New Yorker Article: Why Intelligent Design Isn't

I am sure that some of you have read this already, but here is a printable version of the cogent article published last year in the excellent magazine, The New Yorker, that discusses so-called "intelligent design". This article, entitled Why Intelligent Design Isn't, was published in May 2005 and is still relevant today.

This article should be required reading for all high school and college students who are studying biology.

Several issues it explains regarding "intelligent design", including the scientific refutations of these ID assertions;

  1. ID is not Biblical literalism.
  2. Behe's assertion of "irreducible complexity".
  3. Dembski's assertions that (a) a complex object must be the result of intelligence if it was the product neither of chance nor of necessity and (b) there is "no free lunch".
  4. contradictions between Behe's assertions and Dembski's assertions

Conclusion: Intelligent design has come this far by faith.

.

More like this

Thank you.
I had not seen that.

By Ian Findlay (not verified) on 01 Aug 2006 #permalink

It doesn't have any cartoons!

First of all, intelligent design is not what people often assume it is. For one thing, I.D. is not Biblical literalism. Unlike earlier generations of creationists--the so-called Young Earthers and scientific creationists--proponents of intelligent design do not believe that the universe was created in six days, that Earth is ten thousand years old, or that the fossil record was deposited during Noah's flood. (Indeed, they shun the label "creationism" altogether.)
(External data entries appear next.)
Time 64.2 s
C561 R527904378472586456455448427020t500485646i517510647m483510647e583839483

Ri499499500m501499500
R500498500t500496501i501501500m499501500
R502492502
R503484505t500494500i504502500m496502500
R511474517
This is not entirely true. Some ID supporters are in fact Creationists, even Young-Earth Creationists. This includes fellows of the Discovery Institute's Center for Science and Culture, such as Paul Nelson, and former "Creation Science" backer Dean Kenyon. Orr assumes a sincerity that is not uniformly present in backers of ID.

i can understand the question about irreducible design! until we start messing around with a variety of systems that are like, say, the machinery for transcription from RNA to proteins, trying systems missing various parts... that system certainly looks irreducibly complex at the moment. this is such new stuff we have learned about. of course the past experience over the last coupla hundred years shows that we are making amazing progress in messing around with complex machinery.

we've discovered these amazing things only in the last 50 years of biochemistry! hopefully we will explore and discover the different varieties of systems that chemistry is capable of in the next 50 years!

the article's description of dembski's arguments however i did not understand in the slightest. they made no sense to me.

should i worry about them?

By blackskimmer (not verified) on 06 Aug 2006 #permalink

"Let's be clear: This is not evolution versus God," writes David Quammen in "The Reluctant Mr. Darwin: An Intimate Portrait of Charles Darwin and the Making of His Theory of Evolution." "The existence of God -- any sort of god, personal or abstract, immanent or distant -- is not what Darwin's evolutionary theory challenges. What it challenges is the supposed godliness of Man -- the conviction that we above all other life forms are spiritually elevated, divinely favored, possessed of an immaterial and immortal essence, such that we have special prospects for eternity, special status in the expectations of God, special rights and responsibilities on Earth." Quammen does not flinch from "the horrible challenge" implied by Darwin's idea: "In plain language, a soul or no soul? An afterlife or not? Are humans spiritually immortal in a way that chickens or cows are not, or just another form of temporarily animated meat?"